Nick, maybe I'll add, you know, Kirk, maybe a little off. We know and we're excited about Kirk being the permanent CEO because we know, you know, he will move in the right direction. I have many people that worked for Kirk when he was at Procter, and they always tell me Kirk is the best leader they've ever worked for. Just so you guys get that. Thank you, Mike. But the other thing that should give you some reassurance, Nick, is if you listen to what Kirk is describing, it's exactly the challenges we had. I mean, we're very similar companies historically.
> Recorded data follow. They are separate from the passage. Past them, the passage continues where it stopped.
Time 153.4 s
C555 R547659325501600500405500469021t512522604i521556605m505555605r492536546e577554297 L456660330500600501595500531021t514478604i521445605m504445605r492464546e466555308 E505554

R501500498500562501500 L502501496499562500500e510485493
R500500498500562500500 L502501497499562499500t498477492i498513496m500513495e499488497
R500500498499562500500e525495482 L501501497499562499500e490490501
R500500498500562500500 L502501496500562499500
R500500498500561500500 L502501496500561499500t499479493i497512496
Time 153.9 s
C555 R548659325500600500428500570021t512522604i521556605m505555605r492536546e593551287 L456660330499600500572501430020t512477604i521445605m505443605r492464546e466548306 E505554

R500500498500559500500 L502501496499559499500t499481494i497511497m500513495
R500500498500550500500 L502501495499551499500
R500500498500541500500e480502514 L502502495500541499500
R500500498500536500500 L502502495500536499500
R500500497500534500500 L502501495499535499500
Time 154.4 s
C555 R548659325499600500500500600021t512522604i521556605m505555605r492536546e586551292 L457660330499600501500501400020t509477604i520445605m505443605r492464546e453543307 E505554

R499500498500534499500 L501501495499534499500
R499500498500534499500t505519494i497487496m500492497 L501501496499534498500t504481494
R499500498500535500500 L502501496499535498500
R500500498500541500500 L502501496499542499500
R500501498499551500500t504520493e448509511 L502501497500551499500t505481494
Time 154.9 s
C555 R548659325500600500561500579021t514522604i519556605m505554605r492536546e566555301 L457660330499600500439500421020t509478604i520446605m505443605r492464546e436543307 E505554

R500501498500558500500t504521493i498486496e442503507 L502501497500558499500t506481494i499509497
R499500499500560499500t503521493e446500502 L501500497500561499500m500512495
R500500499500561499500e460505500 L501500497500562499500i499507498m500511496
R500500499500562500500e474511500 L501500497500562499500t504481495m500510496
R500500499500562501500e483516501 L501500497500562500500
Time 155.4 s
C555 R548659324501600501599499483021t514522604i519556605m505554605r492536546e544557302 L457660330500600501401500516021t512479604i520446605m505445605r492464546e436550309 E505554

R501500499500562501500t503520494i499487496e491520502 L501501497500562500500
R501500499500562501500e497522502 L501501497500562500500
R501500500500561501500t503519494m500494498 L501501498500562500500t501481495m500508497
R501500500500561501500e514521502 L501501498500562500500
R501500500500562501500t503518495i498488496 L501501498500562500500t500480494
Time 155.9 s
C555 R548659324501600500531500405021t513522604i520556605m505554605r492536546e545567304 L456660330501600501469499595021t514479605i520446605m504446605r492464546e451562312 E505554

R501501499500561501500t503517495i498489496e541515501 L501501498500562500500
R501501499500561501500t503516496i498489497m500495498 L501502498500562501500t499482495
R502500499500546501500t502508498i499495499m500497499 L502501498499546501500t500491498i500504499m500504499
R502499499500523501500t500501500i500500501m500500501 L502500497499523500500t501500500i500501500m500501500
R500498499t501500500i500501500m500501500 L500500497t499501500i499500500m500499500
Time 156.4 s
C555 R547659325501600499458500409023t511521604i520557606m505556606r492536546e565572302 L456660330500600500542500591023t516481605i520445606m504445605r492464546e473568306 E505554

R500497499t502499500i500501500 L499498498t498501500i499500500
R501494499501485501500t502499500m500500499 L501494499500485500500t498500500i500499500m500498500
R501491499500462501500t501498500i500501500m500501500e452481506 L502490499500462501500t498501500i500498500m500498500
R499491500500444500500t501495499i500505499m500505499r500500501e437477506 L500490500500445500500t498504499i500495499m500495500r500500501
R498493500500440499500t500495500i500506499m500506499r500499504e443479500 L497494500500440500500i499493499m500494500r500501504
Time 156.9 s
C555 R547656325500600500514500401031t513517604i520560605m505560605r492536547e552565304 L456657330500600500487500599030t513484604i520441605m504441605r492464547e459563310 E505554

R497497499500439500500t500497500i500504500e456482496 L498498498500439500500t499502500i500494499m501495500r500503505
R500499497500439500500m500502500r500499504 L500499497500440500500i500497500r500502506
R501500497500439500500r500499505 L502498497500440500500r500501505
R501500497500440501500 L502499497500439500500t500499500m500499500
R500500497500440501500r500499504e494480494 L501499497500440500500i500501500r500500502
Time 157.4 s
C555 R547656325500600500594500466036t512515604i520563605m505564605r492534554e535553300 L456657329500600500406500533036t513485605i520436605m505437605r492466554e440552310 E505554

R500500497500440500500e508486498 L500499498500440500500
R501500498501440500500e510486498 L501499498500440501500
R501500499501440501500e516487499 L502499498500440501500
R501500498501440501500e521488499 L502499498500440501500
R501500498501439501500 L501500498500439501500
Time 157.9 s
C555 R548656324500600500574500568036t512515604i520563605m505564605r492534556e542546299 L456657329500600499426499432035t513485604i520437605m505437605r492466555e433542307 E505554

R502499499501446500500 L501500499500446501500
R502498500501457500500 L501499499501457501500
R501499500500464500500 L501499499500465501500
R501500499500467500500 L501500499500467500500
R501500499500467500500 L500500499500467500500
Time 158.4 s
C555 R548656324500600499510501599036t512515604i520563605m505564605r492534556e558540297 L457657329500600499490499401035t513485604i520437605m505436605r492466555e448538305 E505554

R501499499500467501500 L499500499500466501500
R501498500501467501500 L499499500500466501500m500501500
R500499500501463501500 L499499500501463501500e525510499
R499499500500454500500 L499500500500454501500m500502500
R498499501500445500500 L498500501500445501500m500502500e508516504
I'd say a lot of decentralization, which has a lot of pluses, but has its drawbacks, right? And so, you know, so decision-making historically dispersed, you know, lack of clarity on who owns the number. You heard Kirk mention that. You know, we've been through that, too. You know, and also the thing that we also talked about was, like us, you know, I think, Nick, you may remember us, we were probably a little too earnings-focused in our past. And I think Kenview and maybe even within J&J and Consumer had a similar perspective. And so you start to atrophy some of the growth capabilities when you do things that way. And so we've been – and when I said I've walked a marathon in those shoes, it's exactly the whole journey that we've been on. And that's why I'm so confident that we can work together and really help the Kenview brands really take off.

Nick Modi, Analyst — RBC Capital Markets

Great. Thanks, guys.

Speaker 3

The next question will come from Lauren Lieberman with Barclays. Please go ahead.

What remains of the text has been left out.